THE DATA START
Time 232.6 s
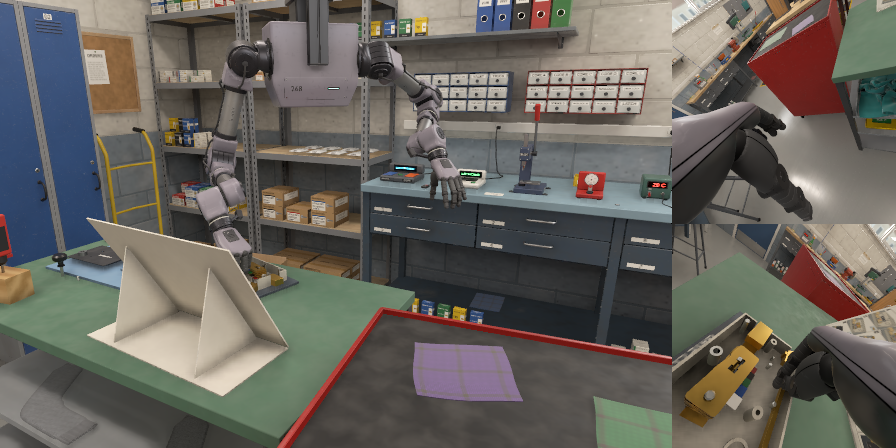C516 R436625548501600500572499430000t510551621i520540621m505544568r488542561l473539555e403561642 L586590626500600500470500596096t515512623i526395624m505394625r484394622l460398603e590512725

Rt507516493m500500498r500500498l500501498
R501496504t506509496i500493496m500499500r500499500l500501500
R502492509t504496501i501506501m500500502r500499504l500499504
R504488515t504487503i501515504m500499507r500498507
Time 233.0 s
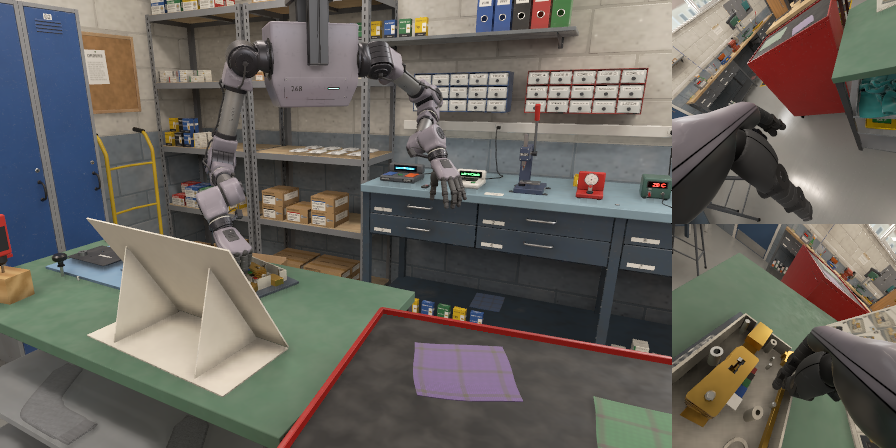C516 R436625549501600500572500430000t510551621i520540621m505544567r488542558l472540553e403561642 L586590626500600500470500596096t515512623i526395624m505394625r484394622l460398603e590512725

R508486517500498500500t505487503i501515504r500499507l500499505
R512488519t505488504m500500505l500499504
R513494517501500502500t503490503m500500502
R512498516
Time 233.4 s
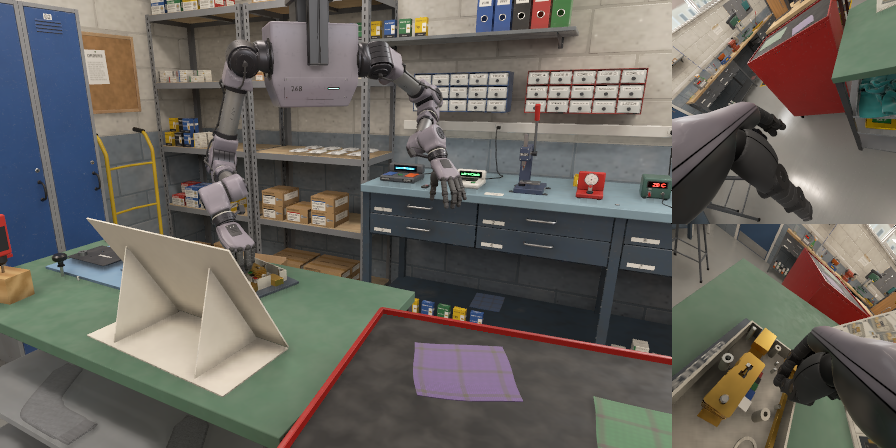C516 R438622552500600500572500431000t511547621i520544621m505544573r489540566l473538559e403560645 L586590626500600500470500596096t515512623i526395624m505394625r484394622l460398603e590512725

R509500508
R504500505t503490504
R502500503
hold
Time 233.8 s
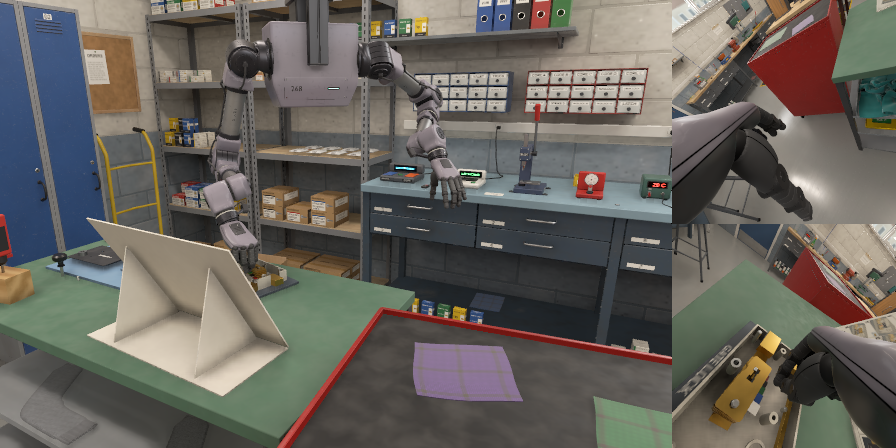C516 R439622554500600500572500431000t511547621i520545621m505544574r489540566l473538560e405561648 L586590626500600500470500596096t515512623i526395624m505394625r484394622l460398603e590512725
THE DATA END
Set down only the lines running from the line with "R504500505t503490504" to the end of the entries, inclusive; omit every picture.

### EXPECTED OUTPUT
R504500505t503490504
R502500503
hold
Time 233.8 s
C516 R439622554500600500572500431000t511547621i520545621m505544574r489540566l473538560e405561648 L586590626500600500470500596096t515512623i526395624m505394625r484394622l460398603e590512725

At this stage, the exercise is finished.